Aclaramos que el primer pronunciamiento de acción urgente realizado por nuestra organización el día 23 de julio sobre las 7:00 pm fue realizado con base a los hechos y situaciones que hasta ese momento se habían desarrollado. En él expresamos que cinco de nuestros jóvenes habían sido brutalmente golpeados por efectivos de la policía, que dos de los jóvenes habían sido conducidos a una estación y según las versiones de estos dos jóvenes que horas después fueron liberados, los otros tres habían sido conducidos con rumbo desconocido. Ante esta situación, se envía a Diego Fernando Melo, responsable de derechos humanos de nuestra organización, para que verifique el estado de los jóvenes y solicite información sobre los tres menores de edad de los que aún no se tenía certeza de su paradero, pero una vez más el abuso de autoridad se impuso y el compañero fue golpeado, detenido y conducido a las instalaciones de la Sijín.
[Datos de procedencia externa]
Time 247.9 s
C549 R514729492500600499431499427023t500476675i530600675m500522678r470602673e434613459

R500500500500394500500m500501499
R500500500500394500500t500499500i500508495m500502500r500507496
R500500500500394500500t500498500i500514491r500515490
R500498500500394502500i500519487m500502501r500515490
Debido al impacto que generó nuestra denuncia, varios medios de comunicación nos han entrevistado y hemos expresado con total claridad los sucesos. Sin embargo, nosotros como organización no nos responsabilizamos de las interpretaciones, manejos, y/o alteraciones de redacción que se hagan por ellos sobre nuestros pronunciamientos oficiales. Enfatizamos en la transparencia de las declaraciones y en que se sancionen penal y disciplinariamente a los responsables del abuso de la autoridad y las agresiones sobre los jóvenes.

Nos mantendremos alerta para que estos casos en los que nuestros jóvenes son víctimas del abuso policial y de la estigmatización social no sigan ocurriendo. Por lo tanto, insistimos en mantener una buena articulación con los diferentes entes de control y funcionarios del ministerio público para prevenir situaciones como las denunciadas u otras que puedan vulnerar los derechos de las y los jóvenes.
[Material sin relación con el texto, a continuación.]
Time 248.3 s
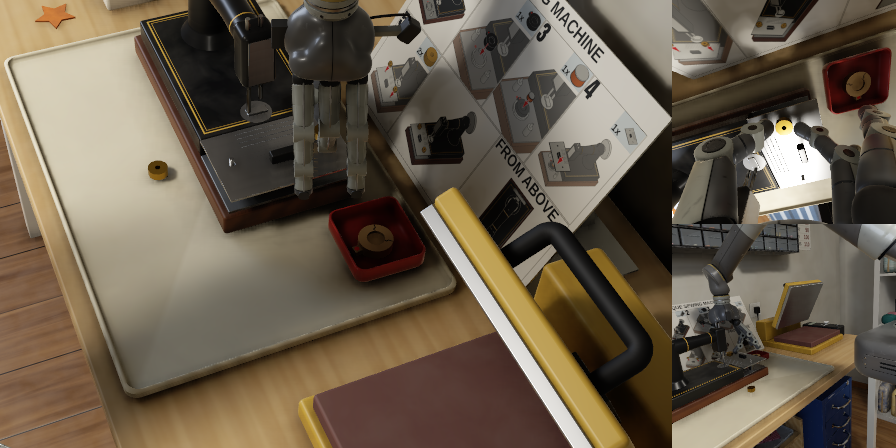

Seguiremos persistiendo en la defensa de los derechos fundamentales de las y los jóvenes de nuestro país, en la lucha por forjar paz desde los barrios, veredas, los diferentes parches, colectivos y grupos manteniendo la esperanza en que una Colombia nueva sí es posible, que la vida juvenil debe ser un escenario de paz y no de guerra.

Somos la generación de la paz, somos esperanza de cambio.